This was just some advice I gave to a new CS teacher, answering some simple questions they had about how my class is taught. First are his questions, then my answers 🙂

  1. Do you do paired-programming? What does that look like in your classroom? (I barely know what this is, but I love collaboration and discussion in class)
  2. Do you assign homework, as in a specific assignment to be done for the next class? What are your policies for that work?
  3. I feel like plagiarism will be a big temptation, what is your experience with it?
  4. What kind of long term (quarter year?) projects would be appropriate for this level? (This is the only programming class offered at my school, so any prior experience will be students self-teaching).
  5. What does a day in your class look like? (I have 41 min. periods, FWIW).
  6. Have you ever organized a speaker series? What was your experience with that?
  7. What do tests / quizzes look like in a CS class?

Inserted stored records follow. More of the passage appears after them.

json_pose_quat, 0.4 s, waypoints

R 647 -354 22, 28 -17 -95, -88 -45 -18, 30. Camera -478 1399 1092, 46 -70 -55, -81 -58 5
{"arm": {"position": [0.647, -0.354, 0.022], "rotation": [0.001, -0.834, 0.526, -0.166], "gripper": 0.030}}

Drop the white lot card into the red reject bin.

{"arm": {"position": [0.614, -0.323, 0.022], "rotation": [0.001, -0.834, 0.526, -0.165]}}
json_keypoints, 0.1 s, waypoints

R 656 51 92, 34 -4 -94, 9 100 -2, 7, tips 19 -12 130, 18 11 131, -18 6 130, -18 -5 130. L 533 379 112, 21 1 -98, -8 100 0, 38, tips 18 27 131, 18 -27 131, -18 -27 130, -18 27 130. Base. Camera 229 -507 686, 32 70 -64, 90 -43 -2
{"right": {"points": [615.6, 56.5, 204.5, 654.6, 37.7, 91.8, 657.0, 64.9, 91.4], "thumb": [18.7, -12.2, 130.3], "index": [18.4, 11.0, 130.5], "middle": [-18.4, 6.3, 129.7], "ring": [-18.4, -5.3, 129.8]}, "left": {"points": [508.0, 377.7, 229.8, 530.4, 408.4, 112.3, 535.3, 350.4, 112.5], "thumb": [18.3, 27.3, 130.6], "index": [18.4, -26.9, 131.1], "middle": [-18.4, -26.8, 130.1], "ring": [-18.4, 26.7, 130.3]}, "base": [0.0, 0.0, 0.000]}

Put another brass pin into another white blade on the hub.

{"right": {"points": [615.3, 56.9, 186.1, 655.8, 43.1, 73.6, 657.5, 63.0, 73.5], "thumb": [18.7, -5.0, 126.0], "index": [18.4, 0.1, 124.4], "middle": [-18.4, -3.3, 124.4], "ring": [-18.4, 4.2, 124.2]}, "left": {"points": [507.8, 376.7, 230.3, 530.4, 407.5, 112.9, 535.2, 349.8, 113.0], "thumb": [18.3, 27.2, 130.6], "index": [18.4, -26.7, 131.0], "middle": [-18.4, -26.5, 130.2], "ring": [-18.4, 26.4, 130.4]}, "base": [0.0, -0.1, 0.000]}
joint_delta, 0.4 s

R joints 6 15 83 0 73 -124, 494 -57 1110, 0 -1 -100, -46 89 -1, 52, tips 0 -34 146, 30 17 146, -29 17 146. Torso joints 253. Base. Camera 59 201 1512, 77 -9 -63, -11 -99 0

How do I grade CS assignments?

Welcome to the club!

  1. I usually use what I consider a ‘college based’ curriculum. What I mean is I teach the programming one day, next I do paired-programming. In my higher classes I usually do ‘flipped’ where the students study at home, then we actually go over the code in class. I show them how I did it, they show me how they did.
  2. I definitely give HW, and a decent amount of it. They have plenty of time to work on it in class, so not sure how much it is ‘home’-work. They have large projects at least twice a year and those definitely take some home time.
  3. Yes it is. And it is in the real world too. That is why you need to be careful in what you assign and the specifics more than anything. Yes, someone is going to grab Hello World, but sometimes that actually teaches them something. Change the specifics, it needs to say Hello Mr. /u/turtlesteele or something like that. Really they can use anything they want, but they have to realize when it comes down to test time, they won’t have the time to go grab someone else’s code and customize it.
  4. For first years I have a ‘Space Shuttle’ program they do first semester. This employs inputs, if/then, elifs, loops, and a few other things. It also is a little bit of fun, and students almost always add their own things (cheat codes or extra planets). Second semester they choose their own program, usually a game but I have had a program for buying movie tickets and a realtor project as well. They have to give a presentation on what their plan is before they jump in head first, they usually have 4-6 weeks to work on it. They have to turn in parts as they work on it.
  5. 40 minute classes as well. For first years you just got to get them to friggin get logged in and bring up whatever IDE you are using. It sounds easy, but it takes awhile for them to get on top of that.
  6. Nope, in my practicum classes I have programmers sometimes do video conferences but not first year.
  7. Mine are always projects, sometimes just little problems. I never do ‘questions’, I try and focus real world. As for grading, the main is does it work. Does it have Syntax, Run Time, or Semantic errors? Does the code look right, or just bloated? Licensing comes in later on.

Here is my git, but dear god it is messy and I never have the time to clean it up. I only did Java one year, Python all others (my practicum we do some C+ and Unity, but that really is them). I think my Java Pokemon game is still there, it was kind of fun to make. Though my git is mostly Python programs, for first years they can be easily made into Java.

USE MOOC. It has EVERYTHING you will need for a Java class, it will even grade stuff for you!